“若是盖了,贤弟,不,苏兄……你就是我的兄。”

    “你那令郎,我亲自送去!”

    “还有,胡相也绝不会对外,放出今日之事,贤弟你以后就是……走那郭桓的路子!”

    “圣上对你揽财之事,定会更为欣喜,三五年后,为兄再见你,说不定就要称呼一声大人,届时奉天殿的朝会,你也在那头名之列啊!”

    此刻。

    苏贵渊静静的站在原地,盯着那地面上被撕毁的信。

    却是头一次,不再像宝钞提举司那样愤怒,而是陷入了沉默。

    ……

    宫城

    谨身殿……

    朱元璋设亲军都尉府,京城百官,大多都在其监视之下。

    宝钞提举司,作为朱元璋自认的钱袋子,自然也不放松。

    今日早上发生的事,中午没吃饭前,就到了朱元璋的桌案之上。

    “所以,那苏贵渊真的没盖?”

    “回陛下,不仅没有,反而还喊出那‘让丞相来盖的话”。”毛骧轻声回答。

    “哦?”

    朱元璋轻咦一声,“他还有那胆色?”

    “回禀圣上,倒也不是,苏贵渊本身在户部,就是个规规矩矩的人,从来都只认户部明文的规矩,所以这也是他在照磨所,五年检校的原因。”

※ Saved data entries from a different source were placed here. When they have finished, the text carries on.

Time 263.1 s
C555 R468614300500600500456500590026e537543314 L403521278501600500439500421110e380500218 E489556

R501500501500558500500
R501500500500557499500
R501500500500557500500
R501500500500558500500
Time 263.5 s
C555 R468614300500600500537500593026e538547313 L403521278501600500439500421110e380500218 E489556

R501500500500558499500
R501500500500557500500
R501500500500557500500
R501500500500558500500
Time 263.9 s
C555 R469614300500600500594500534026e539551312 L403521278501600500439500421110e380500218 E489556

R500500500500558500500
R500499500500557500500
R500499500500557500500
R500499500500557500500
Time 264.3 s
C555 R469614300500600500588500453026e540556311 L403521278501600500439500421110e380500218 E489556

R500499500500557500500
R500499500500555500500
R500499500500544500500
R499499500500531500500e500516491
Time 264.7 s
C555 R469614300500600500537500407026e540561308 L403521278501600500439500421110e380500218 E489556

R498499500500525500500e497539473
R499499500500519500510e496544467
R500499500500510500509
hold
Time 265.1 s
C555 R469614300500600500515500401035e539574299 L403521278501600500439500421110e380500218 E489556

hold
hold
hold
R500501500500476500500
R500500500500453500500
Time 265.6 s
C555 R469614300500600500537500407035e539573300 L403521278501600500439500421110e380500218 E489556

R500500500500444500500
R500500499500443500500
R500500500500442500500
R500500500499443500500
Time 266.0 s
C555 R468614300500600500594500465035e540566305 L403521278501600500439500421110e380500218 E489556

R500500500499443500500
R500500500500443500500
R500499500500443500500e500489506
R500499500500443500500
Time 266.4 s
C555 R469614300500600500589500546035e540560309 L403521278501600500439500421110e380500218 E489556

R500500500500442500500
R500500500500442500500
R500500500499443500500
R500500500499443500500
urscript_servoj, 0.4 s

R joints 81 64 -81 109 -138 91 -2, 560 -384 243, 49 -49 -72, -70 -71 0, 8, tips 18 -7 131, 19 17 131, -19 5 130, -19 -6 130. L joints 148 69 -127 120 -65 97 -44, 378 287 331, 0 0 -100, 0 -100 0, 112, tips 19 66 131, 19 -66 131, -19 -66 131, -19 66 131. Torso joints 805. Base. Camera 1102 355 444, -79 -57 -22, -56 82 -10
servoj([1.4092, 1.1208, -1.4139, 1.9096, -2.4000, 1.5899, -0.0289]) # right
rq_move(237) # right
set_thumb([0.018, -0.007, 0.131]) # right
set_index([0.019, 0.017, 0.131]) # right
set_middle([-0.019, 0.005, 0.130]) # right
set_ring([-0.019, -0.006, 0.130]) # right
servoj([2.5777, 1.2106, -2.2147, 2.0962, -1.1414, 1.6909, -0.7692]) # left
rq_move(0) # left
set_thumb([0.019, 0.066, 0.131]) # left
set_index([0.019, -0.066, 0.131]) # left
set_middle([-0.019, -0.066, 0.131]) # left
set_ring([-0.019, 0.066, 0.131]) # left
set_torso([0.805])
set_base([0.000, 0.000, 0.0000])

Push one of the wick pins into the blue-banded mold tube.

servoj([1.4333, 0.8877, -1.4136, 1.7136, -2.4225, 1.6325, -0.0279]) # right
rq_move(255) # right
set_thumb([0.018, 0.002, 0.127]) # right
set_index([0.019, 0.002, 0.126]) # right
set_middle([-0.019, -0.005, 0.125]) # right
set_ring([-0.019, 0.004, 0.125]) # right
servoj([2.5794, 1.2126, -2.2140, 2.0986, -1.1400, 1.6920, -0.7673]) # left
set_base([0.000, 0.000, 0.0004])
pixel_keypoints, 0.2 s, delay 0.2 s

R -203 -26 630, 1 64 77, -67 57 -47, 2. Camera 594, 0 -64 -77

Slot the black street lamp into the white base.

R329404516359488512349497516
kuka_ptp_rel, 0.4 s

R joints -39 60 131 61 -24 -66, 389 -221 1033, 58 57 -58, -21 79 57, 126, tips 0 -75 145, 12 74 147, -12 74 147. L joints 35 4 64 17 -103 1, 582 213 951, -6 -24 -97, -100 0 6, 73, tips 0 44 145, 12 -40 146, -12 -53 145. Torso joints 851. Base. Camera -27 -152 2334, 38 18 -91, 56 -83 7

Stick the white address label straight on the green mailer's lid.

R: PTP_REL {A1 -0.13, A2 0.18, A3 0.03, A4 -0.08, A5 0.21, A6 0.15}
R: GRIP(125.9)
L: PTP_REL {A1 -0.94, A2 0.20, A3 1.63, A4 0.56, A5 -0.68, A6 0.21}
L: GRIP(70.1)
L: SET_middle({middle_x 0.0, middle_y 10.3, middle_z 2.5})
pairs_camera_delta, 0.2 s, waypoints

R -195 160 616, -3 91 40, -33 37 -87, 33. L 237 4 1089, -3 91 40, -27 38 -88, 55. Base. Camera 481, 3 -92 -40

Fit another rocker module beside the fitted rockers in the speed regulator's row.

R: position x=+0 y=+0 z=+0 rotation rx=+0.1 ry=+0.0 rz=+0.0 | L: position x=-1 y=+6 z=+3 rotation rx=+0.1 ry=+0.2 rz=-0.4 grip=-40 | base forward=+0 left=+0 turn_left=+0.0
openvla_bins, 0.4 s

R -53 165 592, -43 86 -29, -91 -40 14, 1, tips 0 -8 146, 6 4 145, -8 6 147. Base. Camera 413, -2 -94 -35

    “而其另一方面,又老实可欺,哪怕是照磨多给他一些他人的活计,他也能不眠不休,甚至是没有抱怨的连夜都给干了。这好像还是他能待了五年,却还只是检校的原因。毕竟,活得有人干。”

    “哼!迂腐!”朱元璋随手将看的奏章,扔在桌子上。

    而后,以手指敲击桌面。

    “不见到咱的大印,不见到中书省的批文,不见户部的协同……啧啧,这还真是咱当初定下的规矩。”

    朱元璋好笑想到:“咱当初不是还定了,宝钞还能在行用库去兑换?不仅破旧的能兑换新的,还能兑换咱的洪武通宝,乃至金银?”

    “是!”毛骧回道。

    “狗屁的是!”

    朱元璋又怒骂一声,“这要是能兑换,那不全乱了?”

    “一堆人想拿废纸,兑换洪武通宝?那可是实打实的铜钱,更别论金银了!”

    毛骧没敢接话。

    他懂得轻重,这圣上有些话是该接的,有些话是绝对不能接的。

    比如初立宝钞提举司的时候,当然得好话说尽,要不然也运行不下去,可真的成功设立后,那就是另外一回事了。

    “不过,这苏贵渊能忍住不盖,咱也是极为欣慰的。这不就证明,他不是下面那些见到胡惟庸就走不动道的马屁精!”

    “可是,圣上,也不一定……”毛骧又道。

    “嗯?”朱元璋一愣,“这话什么意思?”

    “因为,苏贵渊也并非真的规矩人!有些人有些事,或许总能让他打破自己所认为坚守的规矩。”

    朱元璋似乎想起了什么,脑海里浮现的,先是那些歪歪扭扭的大字,再是那让他极为肉痛,却不得不亲自接手的损耗!

    想到这儿,他就不由得又想到,这几天大孙,一直念着又要去城墙根下玩。

    他现在还头疼。

    要不然今日中午,也不会待在这谨身殿,早就回坤宁宫吃饭去了。

    “你是说,这苏贵渊会因为那小兔崽子破规矩?”

    “是!”

    朱元璋点了点头,似乎真的很感兴趣。